Robert Sterling Clark, who had been subpoenaed by the committee, was traveling in Europe when the story broke. Reached by telephone in Paris, he told the press that he had “strongly urged” Butler “to use his influence in favor of sound money and against inflation.” But he adamantly denied that he was the sponsor of an “American Fascist movement.” Still, vice chairman Dickstein announced that both Clark and his New York attorney, who had accompanied Clark to Europe, were under surveillance in Paris. “I believe that Clark has cold feet,” Dickstein told the Chicago Daily Tribune. “It looks as if he were afraid to appear before our committee. But we will get his testimony. Any one can see there is something wrong in this matter.” Dickstein pointed to MacGuire’s inability to explain to the committee financial transactions involving more than a hundred thousand dollars. “MacGuire is shielding somebody I believe. Probably a lot of people.”
Newspapers reported the “immediate emphatic denials by the purported plotters.” Leading the charge was General Hugh “Old Iron Pants” Johnson, who “barked” at the New York Times reporter. “He had better be pretty damn careful,” Johnson said, referring to Butler. “Nobody said a word to me about anything of this kind, and if they did I’d throw them out the wi
ndow. I know nothing about it.” Thomas Lamont, Liberty League contributor and J. P. Morgan partner, called it “perfect moonshine. Too unutterably ridiculous to comment upon!” General MacArthur was unavailable for comment, but his aides “expressed amazement and amusement.”
The committee examined various financial transactions between MacGuire and Clark and concluded that MacGuire had been the cashier for the plotters. Dickstein vowed that as many as sixteen people who had been identified by Butler, including Clark, would be subpoenaed. But as days passed without further scheduled hearings, gossip began spreading through Washington that a cover-up was under way. Despite assurances from both McCormack and Dickstein that the committee planned a full investigation of the plot, they apparently only called one more witness—Frank N. Belgrano, a San Francisco banker and president of the Transamerica Corporation who would soon become national commander of the American Legion—but apparently sent him home without taking his testimony.

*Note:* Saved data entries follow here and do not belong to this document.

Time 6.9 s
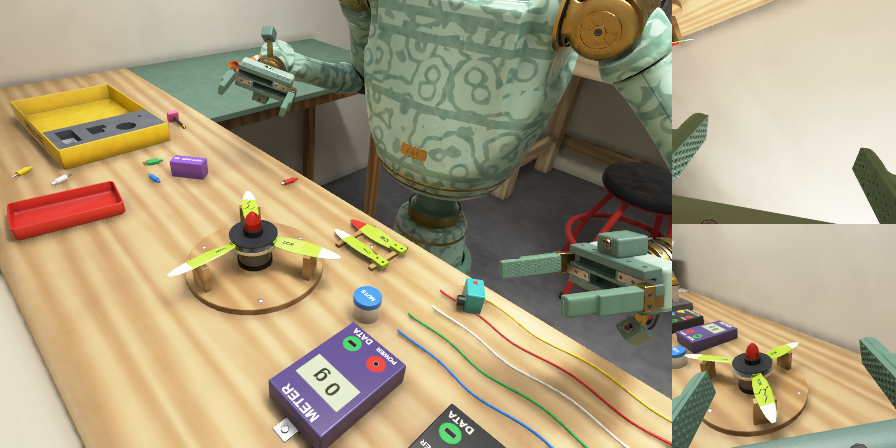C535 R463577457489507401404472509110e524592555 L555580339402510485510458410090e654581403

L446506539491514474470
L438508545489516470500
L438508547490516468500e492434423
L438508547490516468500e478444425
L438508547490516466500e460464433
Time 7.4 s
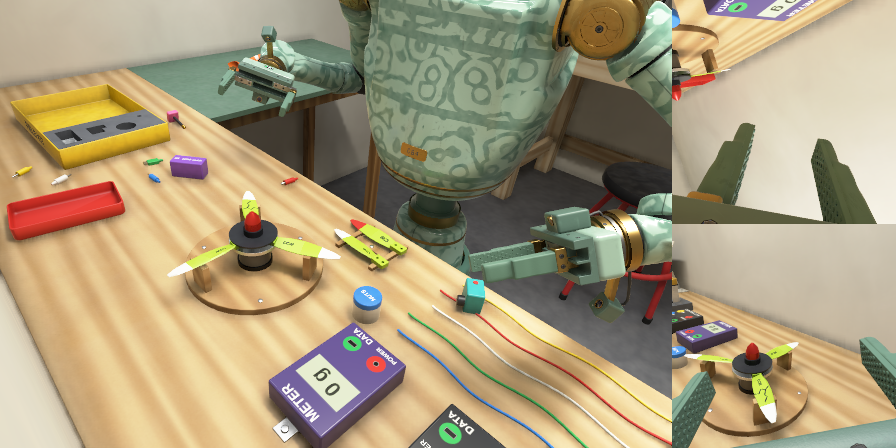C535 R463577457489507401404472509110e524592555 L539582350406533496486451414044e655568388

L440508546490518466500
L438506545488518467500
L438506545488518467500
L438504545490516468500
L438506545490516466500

The committee released its eight-thousand-word “Public Statement on Preliminary Findings” on November 24, 1934. Signed by McCormack and Dickstein, it began, “This committee has had no evidence before it that would in the slightest degree warrant calling before it such men as John W. Davis, General Hugh Johnson,” and then went on to list some of the other men who had been named by Butler as accomplices. Both congressmen insisted that they were pursuing the inquiry and planned to call Clark and others. The committee “still intends to get to the bottom of a Wall Street plot to put Major Gen. Smedley D. Butler at the head of a Fascist army here,” Dickstein told the New York Times. “The committee’s statement of the evidence … was intended only to satisfy the great public interest in the plot.” The newspaper account indicated Dickstein was eager for the statement to be seen “neither as whitewash … nor as sensationalism.”